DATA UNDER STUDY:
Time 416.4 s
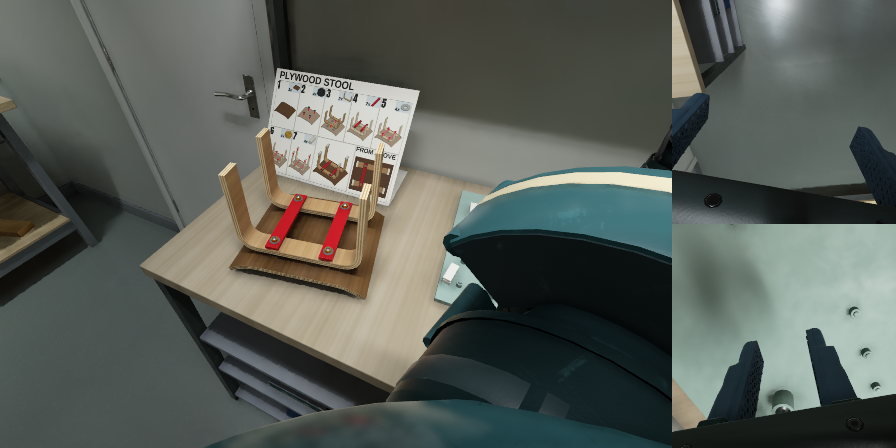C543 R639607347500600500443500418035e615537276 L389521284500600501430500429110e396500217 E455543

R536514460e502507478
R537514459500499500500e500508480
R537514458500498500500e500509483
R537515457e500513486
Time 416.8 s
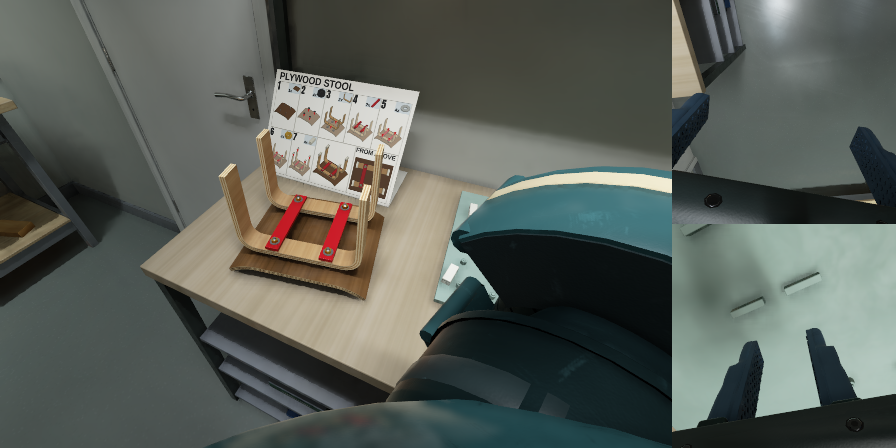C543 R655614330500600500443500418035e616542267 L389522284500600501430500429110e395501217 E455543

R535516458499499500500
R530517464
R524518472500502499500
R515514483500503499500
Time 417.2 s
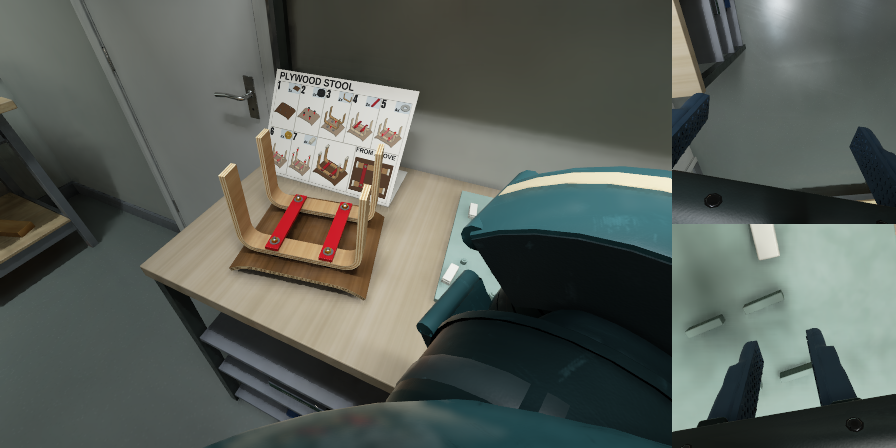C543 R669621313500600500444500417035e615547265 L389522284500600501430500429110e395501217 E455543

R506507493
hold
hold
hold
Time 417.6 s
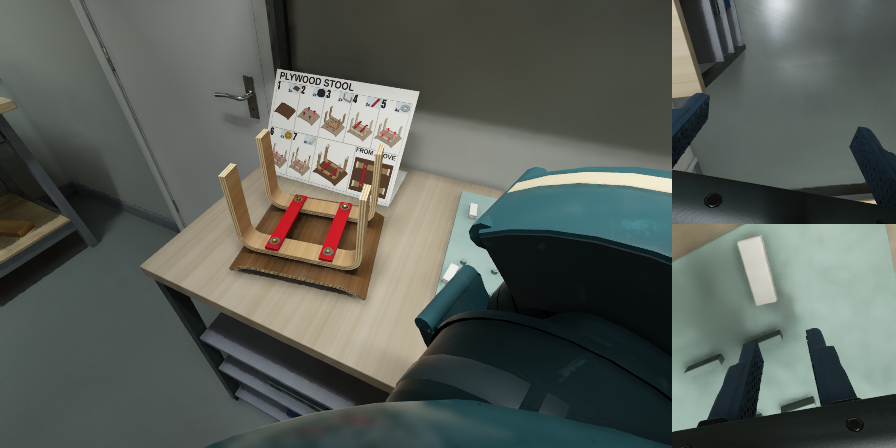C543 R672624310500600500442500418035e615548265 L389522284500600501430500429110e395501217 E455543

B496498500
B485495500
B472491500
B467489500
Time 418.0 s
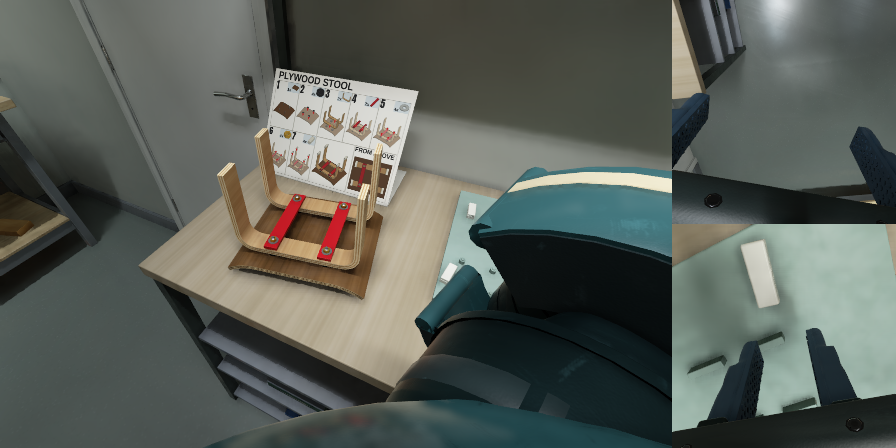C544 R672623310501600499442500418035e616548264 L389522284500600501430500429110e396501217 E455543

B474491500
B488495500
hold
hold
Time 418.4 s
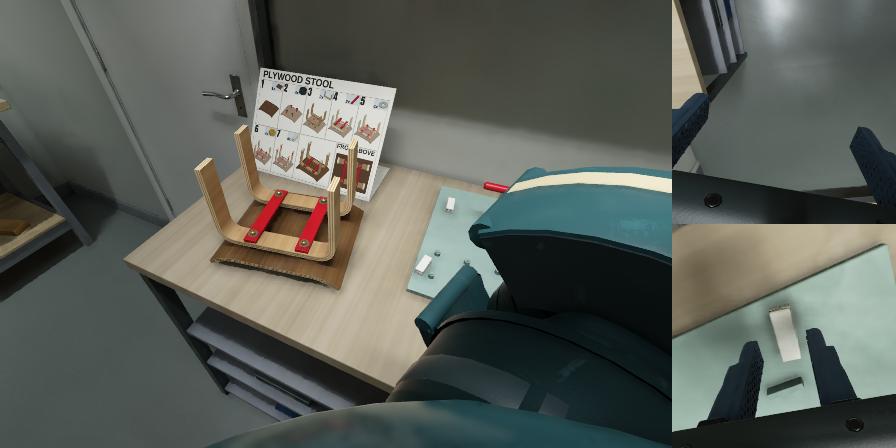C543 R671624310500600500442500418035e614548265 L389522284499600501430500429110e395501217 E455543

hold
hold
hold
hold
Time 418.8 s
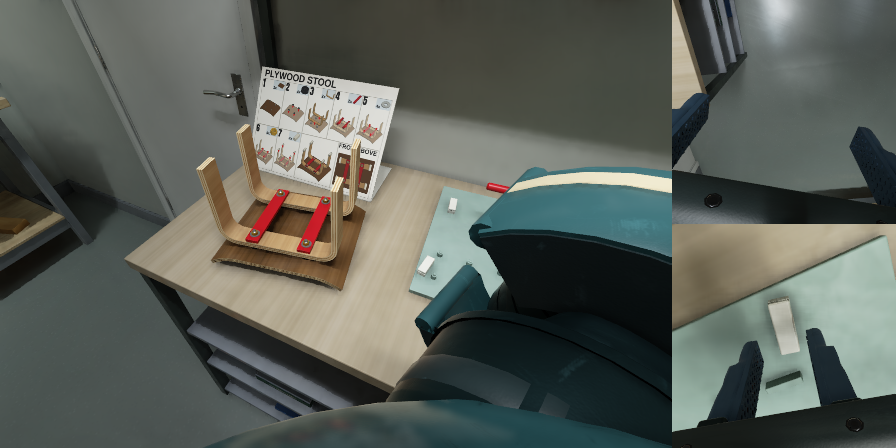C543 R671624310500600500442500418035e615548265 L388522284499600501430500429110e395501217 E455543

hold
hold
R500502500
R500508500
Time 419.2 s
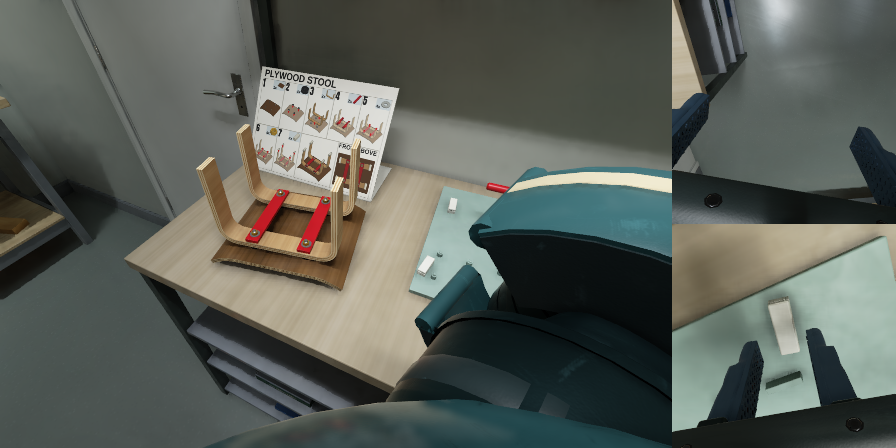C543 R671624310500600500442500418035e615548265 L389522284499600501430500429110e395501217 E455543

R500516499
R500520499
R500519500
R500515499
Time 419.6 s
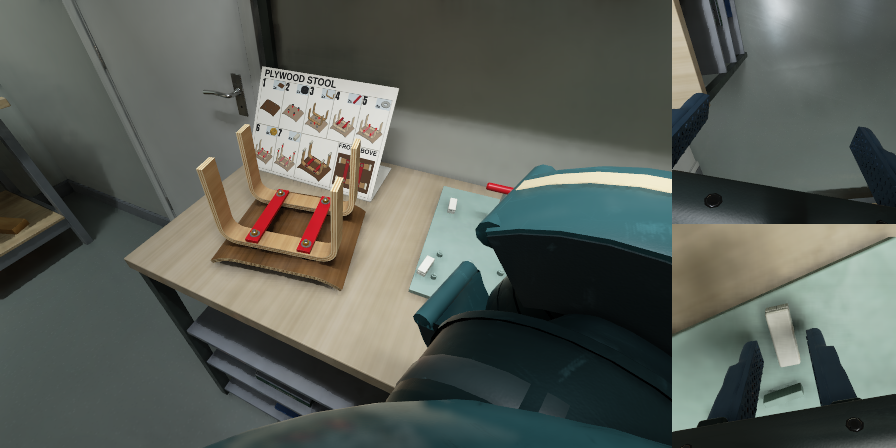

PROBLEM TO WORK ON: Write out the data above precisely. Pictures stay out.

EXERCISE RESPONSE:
Time 416.4 s
C543 R639607347500600500443500418035e615537276 L389521284500600501430500429110e396500217 E455543

R536514460e502507478
R537514459500499500500e500508480
R537514458500498500500e500509483
R537515457e500513486
Time 416.8 s
C543 R655614330500600500443500418035e616542267 L389522284500600501430500429110e395501217 E455543

R535516458499499500500
R530517464
R524518472500502499500
R515514483500503499500
Time 417.2 s
C543 R669621313500600500444500417035e615547265 L389522284500600501430500429110e395501217 E455543

R506507493
hold
hold
hold
Time 417.6 s
C543 R672624310500600500442500418035e615548265 L389522284500600501430500429110e395501217 E455543

B496498500
B485495500
B472491500
B467489500
Time 418.0 s
C544 R672623310501600499442500418035e616548264 L389522284500600501430500429110e396501217 E455543

B474491500
B488495500
hold
hold
Time 418.4 s
C543 R671624310500600500442500418035e614548265 L389522284499600501430500429110e395501217 E455543

hold
hold
hold
hold
Time 418.8 s
C543 R671624310500600500442500418035e615548265 L388522284499600501430500429110e395501217 E455543

hold
hold
R500502500
R500508500
Time 419.2 s
C543 R671624310500600500442500418035e615548265 L389522284499600501430500429110e395501217 E455543

R500516499
R500520499
R500519500
R500515499
Time 419.6 s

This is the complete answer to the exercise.